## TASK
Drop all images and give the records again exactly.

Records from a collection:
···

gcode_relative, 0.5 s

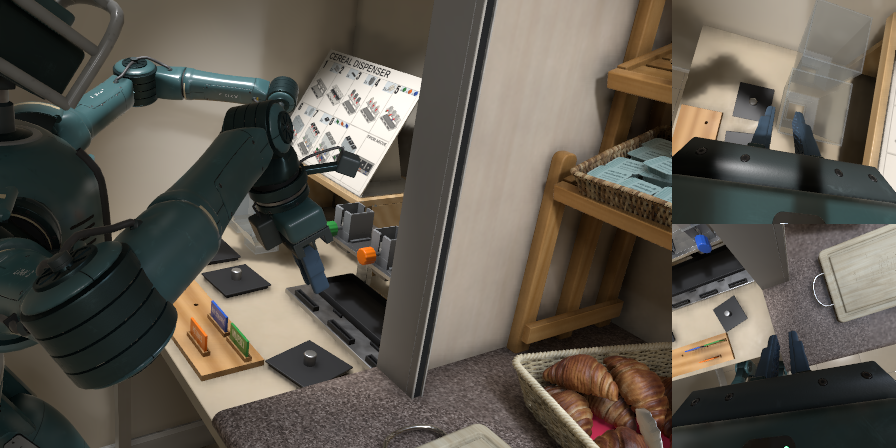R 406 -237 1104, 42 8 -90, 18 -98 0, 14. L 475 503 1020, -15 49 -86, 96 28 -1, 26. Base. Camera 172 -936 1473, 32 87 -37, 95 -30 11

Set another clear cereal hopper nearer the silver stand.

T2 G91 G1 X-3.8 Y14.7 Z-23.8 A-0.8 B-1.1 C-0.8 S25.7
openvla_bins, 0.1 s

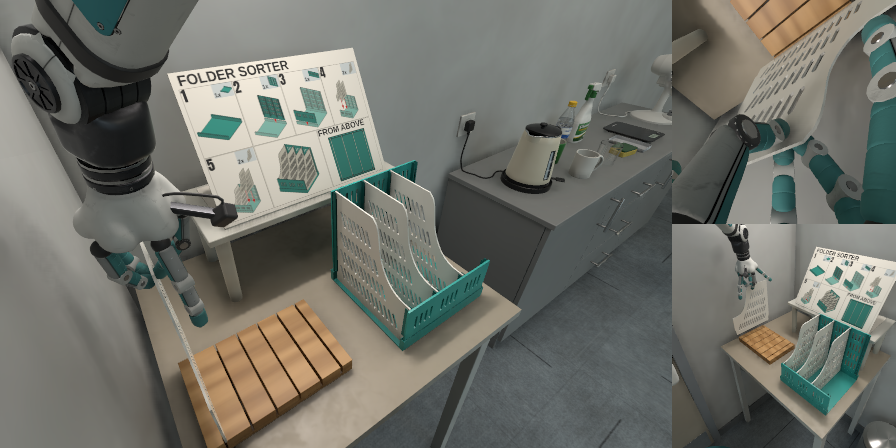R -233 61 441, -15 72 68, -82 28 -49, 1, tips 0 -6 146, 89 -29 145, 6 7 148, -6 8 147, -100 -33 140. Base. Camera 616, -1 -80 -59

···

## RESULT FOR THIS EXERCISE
gcode_relative, 0.5 s

R 406 -237 1104, 42 8 -90, 18 -98 0, 14. L 475 503 1020, -15 49 -86, 96 28 -1, 26. Base. Camera 172 -936 1473, 32 87 -37, 95 -30 11

Set another clear cereal hopper nearer the silver stand.

T2 G91 G1 X-3.8 Y14.7 Z-23.8 A-0.8 B-1.1 C-0.8 S25.7
openvla_bins, 0.1 s

R -233 61 441, -15 72 68, -82 28 -49, 1, tips 0 -6 146, 89 -29 145, 6 7 148, -6 8 147, -100 -33 140. Base. Camera 616, -1 -80 -59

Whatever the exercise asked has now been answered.